There is a grain of truth here, in the sense that it was reasonable at the time to believe that Hussein’s possession of WMDs was being exaggerated rather than entirely invented. I certainly can’t claim to have had the prescience of Davies, although after the manifest feebleness of Powell’s UN presentation I was in the “some derisory but not immaterial capacity” category. Believing that the Iraqi possessed some “unconventional weapons” was not something that only Bush administration officials believed.

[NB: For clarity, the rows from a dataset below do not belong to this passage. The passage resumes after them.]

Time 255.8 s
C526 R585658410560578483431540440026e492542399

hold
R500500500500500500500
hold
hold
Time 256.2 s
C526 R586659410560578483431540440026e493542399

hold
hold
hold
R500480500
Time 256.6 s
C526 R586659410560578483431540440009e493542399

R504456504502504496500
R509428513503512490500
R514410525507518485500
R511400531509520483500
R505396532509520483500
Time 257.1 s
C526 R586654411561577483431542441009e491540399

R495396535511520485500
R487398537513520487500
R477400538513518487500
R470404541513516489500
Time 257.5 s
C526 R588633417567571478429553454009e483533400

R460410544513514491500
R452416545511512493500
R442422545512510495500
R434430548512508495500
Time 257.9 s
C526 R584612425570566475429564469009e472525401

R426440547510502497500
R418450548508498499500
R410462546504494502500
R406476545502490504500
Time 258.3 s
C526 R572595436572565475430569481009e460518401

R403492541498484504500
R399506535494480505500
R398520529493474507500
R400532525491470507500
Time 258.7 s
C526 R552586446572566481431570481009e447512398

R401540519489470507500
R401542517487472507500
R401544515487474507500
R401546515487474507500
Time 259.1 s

The problem, though, is that this point is manifestly insufficient as a justification for war, even if we leave aside Davies’s point that trusting known liars to carry out the project was foolish and even if we overlook the fact that Bush wouldn’t let the weapons inspectors finish the job and refuse to draw the obvious inference. Let’s say that Hussein turned out to have something that could be called “unconventional weapons.” So what? 1)Such “unconventional weapons” posed no threat whatsoever to American civilians (even the least apologetic liberal hawks aren’t claiming that Hussein had any ties to anti-American terrorist groups or any independent capacity for deploying weapons abroad). And, even more importantly, 2)the whole “WMD” argument was in itself a massive con. WMD is an umbrella term that conflates the genuinely unique threat of nuclear weapons with many more chemical and biological weapons that don’t have any more destructive capacity than weapons that can be assembled with materials you can purchase at any Home Depot. (Chemical weapons have a particular resonance of horror because of the Holocaust, but it’s worth remembering that most of Hitler’s — and pretty much all of Stalin’s — genocidal killing was accomplished by shooting and starvation, not by gas chambers.) Iraqi possession of most “unconventional weapons,” even if it had turned out to be real, was not a remotely adequate justification for war even before we start considering the human and financial costs. Evidence that Iraq was close to possessing nuclear weapons might be a different story, but that argument was transparently farcical at the time. Hence the need to use the “WMD” term to imply that mustard gas and hydrogen bombs are weapons of comparable destructive capacity.

You can argue that at was at least plausible at the time of the Iraq War that Hussein had some possession of “WMDs.”  But you can’t plausibly argue, even based on what was known at the time, that the possession of such weapons justified an invasion even if you were unjustifiably optimistic about the people carrying it out.